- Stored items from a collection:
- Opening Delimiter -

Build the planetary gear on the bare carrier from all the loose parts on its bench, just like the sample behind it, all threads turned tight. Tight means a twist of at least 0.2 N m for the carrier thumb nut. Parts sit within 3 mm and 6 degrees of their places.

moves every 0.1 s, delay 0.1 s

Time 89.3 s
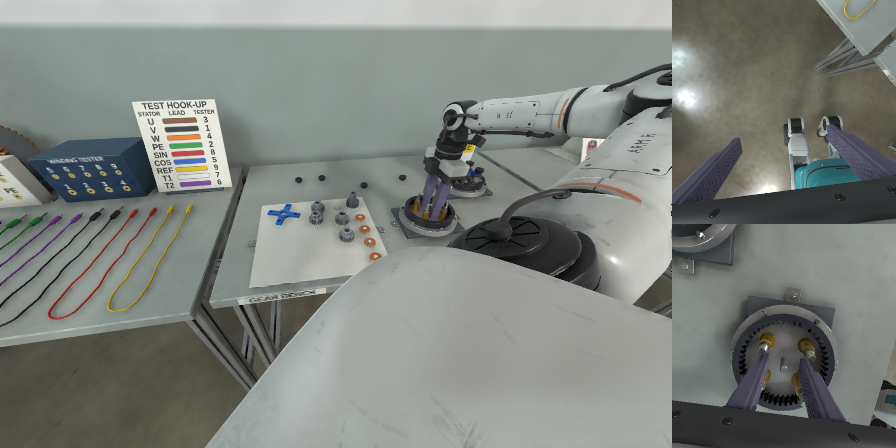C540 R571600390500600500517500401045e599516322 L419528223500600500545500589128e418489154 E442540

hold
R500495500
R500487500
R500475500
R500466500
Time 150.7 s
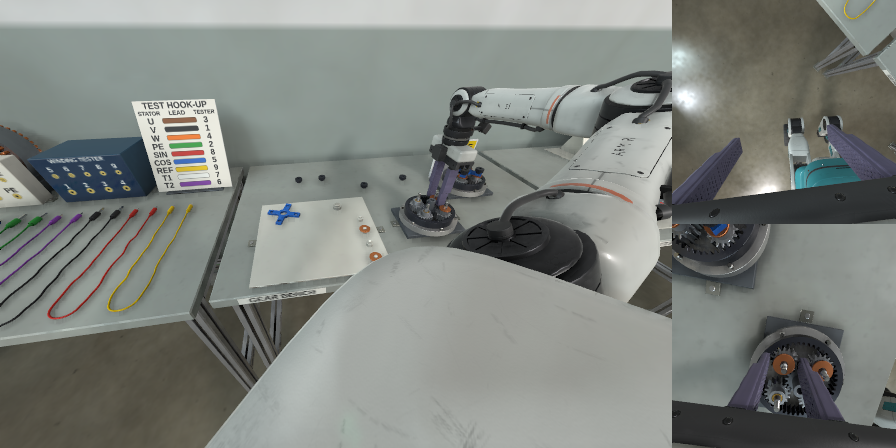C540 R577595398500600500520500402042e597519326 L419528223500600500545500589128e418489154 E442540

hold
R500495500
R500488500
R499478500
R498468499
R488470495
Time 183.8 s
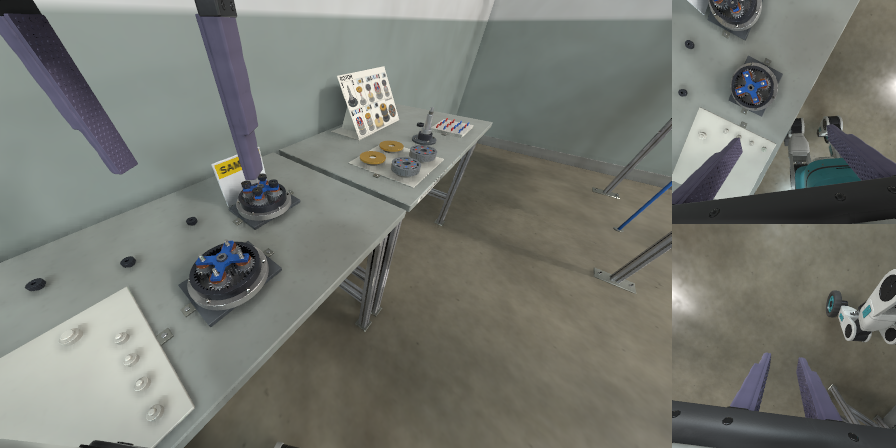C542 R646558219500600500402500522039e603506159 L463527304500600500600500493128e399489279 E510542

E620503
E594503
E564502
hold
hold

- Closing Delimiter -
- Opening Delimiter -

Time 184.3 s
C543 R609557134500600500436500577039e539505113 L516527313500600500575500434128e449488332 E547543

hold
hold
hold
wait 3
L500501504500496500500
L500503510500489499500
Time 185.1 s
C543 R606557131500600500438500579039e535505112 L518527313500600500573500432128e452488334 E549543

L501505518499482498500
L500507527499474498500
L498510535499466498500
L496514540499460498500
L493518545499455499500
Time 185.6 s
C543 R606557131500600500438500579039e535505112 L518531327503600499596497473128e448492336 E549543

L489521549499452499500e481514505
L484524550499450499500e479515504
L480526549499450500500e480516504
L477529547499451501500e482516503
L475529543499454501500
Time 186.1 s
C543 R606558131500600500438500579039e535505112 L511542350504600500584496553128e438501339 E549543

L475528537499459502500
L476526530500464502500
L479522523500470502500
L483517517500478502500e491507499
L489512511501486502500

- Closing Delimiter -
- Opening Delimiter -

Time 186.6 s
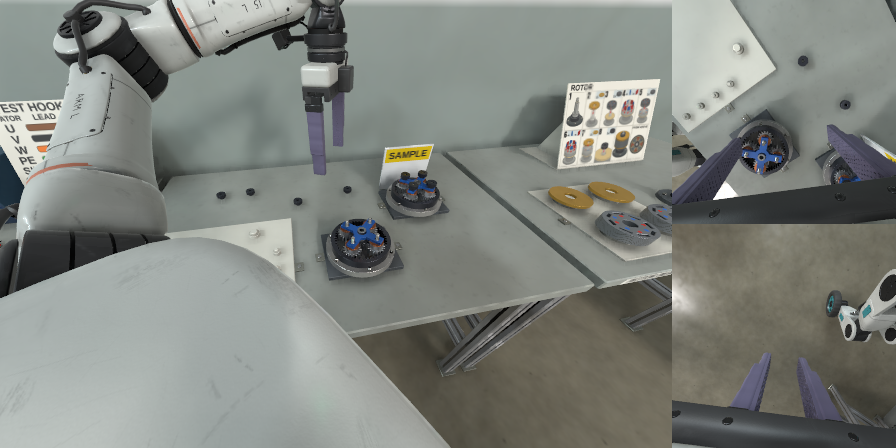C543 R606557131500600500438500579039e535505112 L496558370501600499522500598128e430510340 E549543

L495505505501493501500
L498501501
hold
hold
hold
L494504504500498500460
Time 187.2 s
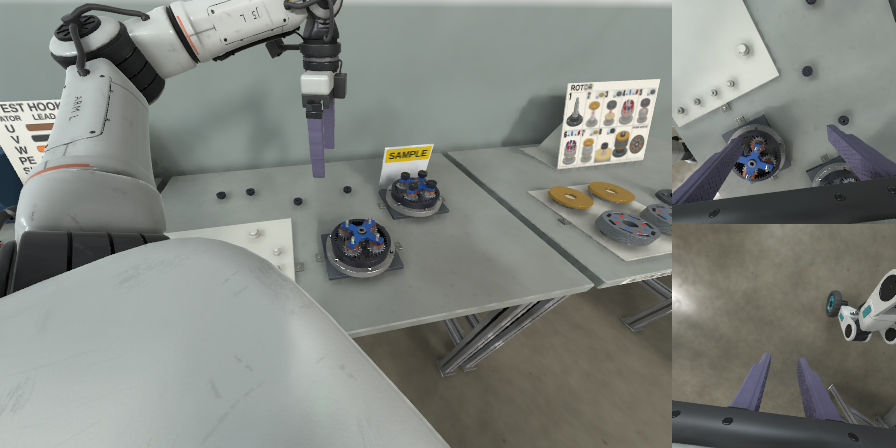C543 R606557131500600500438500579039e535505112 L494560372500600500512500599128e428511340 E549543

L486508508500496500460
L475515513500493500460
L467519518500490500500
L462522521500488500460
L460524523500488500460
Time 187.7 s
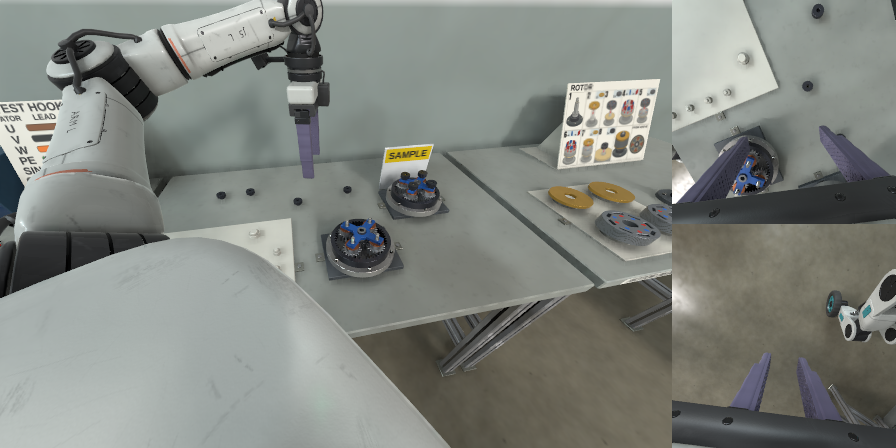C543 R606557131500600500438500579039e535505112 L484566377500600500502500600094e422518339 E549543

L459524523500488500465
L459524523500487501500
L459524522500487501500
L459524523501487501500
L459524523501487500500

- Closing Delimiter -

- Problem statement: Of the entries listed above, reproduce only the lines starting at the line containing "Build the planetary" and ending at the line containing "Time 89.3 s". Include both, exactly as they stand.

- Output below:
Build the planetary gear on the bare carrier from all the loose parts on its bench, just like the sample behind it, all threads turned tight. Tight means a twist of at least 0.2 N m for the carrier thumb nut. Parts sit within 3 mm and 6 degrees of their places.

moves every 0.1 s, delay 0.1 s

Time 89.3 s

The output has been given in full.